北海道北斗市で、とても珍しい生き物が発見された。子どもたちを幸せな気持ちにさせた、その生き物とは?

農業用ハウスで見つかったピンク色のバッタ

子どもたち:
すごいビックリしました!感動した

子どもたち:
お花にまぎれていたら、わからない

この記事の画像(9枚)

真剣なまなざしで見つめる子どもたち。その視線の先にいたのは、なんと足の先から触覚の先まで"ピンクのバッタ"。

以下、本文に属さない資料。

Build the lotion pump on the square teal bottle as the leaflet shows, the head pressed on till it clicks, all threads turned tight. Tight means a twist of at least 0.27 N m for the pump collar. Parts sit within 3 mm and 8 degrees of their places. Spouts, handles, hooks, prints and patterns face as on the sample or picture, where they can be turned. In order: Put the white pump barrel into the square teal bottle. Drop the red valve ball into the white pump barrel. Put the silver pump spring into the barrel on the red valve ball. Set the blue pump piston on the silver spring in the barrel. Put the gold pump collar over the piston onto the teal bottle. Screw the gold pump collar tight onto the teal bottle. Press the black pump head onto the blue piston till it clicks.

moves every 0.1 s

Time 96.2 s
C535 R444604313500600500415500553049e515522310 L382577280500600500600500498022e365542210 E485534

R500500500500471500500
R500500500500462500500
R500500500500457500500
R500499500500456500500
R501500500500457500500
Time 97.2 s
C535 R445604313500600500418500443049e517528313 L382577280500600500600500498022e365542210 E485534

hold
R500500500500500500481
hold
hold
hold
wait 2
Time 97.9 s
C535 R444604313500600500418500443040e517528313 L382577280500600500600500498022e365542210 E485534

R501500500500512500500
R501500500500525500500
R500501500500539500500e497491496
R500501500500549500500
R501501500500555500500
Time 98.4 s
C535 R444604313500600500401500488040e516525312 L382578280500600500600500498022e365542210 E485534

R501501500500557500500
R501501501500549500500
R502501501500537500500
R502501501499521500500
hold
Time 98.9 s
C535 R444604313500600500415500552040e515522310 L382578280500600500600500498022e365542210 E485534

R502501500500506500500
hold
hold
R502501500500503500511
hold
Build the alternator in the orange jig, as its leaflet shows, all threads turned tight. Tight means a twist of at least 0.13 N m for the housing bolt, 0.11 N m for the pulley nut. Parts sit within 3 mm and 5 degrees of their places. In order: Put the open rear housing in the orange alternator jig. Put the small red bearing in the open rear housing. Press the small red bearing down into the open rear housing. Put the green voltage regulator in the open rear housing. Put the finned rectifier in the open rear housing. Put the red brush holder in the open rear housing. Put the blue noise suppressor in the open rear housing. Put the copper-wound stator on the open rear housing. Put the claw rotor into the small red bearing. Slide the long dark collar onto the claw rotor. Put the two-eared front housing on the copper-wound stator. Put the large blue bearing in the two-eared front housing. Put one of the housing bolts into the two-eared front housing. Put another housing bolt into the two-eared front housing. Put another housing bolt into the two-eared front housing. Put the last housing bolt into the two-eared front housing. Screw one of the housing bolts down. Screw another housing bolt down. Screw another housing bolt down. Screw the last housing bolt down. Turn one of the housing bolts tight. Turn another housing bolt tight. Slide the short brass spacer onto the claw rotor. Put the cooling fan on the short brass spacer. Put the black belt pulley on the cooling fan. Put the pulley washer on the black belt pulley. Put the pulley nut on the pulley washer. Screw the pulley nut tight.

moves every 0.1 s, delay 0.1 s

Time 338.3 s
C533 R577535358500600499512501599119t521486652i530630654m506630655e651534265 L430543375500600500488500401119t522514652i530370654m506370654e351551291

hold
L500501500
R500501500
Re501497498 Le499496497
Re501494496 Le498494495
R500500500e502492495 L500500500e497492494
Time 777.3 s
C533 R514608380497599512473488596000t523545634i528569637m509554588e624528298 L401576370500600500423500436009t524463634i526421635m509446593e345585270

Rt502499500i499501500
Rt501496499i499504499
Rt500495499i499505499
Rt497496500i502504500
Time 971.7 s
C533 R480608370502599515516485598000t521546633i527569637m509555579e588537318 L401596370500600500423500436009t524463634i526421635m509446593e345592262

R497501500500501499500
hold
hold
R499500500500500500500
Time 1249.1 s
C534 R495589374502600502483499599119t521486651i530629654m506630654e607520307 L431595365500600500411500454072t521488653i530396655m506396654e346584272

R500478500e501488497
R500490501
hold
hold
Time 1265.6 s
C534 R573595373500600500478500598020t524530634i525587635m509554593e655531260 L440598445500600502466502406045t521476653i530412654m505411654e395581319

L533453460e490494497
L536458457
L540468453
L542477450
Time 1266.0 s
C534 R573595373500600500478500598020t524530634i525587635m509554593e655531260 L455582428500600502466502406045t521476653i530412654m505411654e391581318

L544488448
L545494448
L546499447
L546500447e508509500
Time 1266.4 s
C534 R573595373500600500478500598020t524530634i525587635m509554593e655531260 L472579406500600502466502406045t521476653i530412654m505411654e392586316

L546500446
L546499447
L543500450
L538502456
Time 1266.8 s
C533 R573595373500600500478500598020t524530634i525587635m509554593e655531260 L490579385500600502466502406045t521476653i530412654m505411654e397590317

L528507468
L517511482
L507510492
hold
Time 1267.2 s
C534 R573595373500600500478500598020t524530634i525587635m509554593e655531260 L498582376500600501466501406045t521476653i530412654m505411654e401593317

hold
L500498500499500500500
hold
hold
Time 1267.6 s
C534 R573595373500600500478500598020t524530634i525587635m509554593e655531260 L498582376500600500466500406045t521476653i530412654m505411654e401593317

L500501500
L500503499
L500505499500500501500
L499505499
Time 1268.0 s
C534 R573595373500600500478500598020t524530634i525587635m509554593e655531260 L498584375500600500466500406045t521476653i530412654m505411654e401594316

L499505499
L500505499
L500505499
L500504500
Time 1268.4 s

北海道北斗市の農業用ハウスで、木村健太さんが雑草を抜いているときに発見した。

木村健太さん:
子どもたちが喜んだので、大勢の子にも見てもらいたいなと思って

ピンクのバッタは娘の美結さんが通う小学校に寄贈された。

上磯小学校 教師 中島僚太さん:
調べたら幸せを運ぶということだったので、5年1組で育てて幸せを勝ち取りたいです

色彩心理学でピンクは「幸せ」や「思いやり」などをイメージさせる色だ。みんなは「ポン」という名前をつけた。

突然変異で…その正体は?

「ポン」は新種のバッタなのか、専門家に聞いてみると…。

北海道博物館 学芸部長 堀繁久さん:
ヒナバッタという種類です。基本的に茶色です。大きさは2センチぐらい

ヒナバッタは北海道でよく見られる茶色いバッタだ。「ポン」は新種ではなかった。それでは、なぜピンク色をしているのだろうか。

北海道博物館 学芸部長 堀繁久さん:
おそらく突然変異で、あの色が出たんだと思います。我々のように野外にしょっちゅう出ていると、1シーズンに1~2匹が目につくかなという感じですね

小学校に寄贈された3日後、「ポン」は捕まった場所に返されることになった。道徳の授業時間、クラスで「ポンを育てること」について話し合った結果だ。

子どもたち:
ポン、さよなら

子どもたち:
バイバイ

女子児童(小5):
ちょっと寂しかったけど、自然に返した方がいいんじゃないかって。幸せに生きてほしいです

今度は子どもたちが、ピンクのバッタ「ポン」の幸せを願う番だ。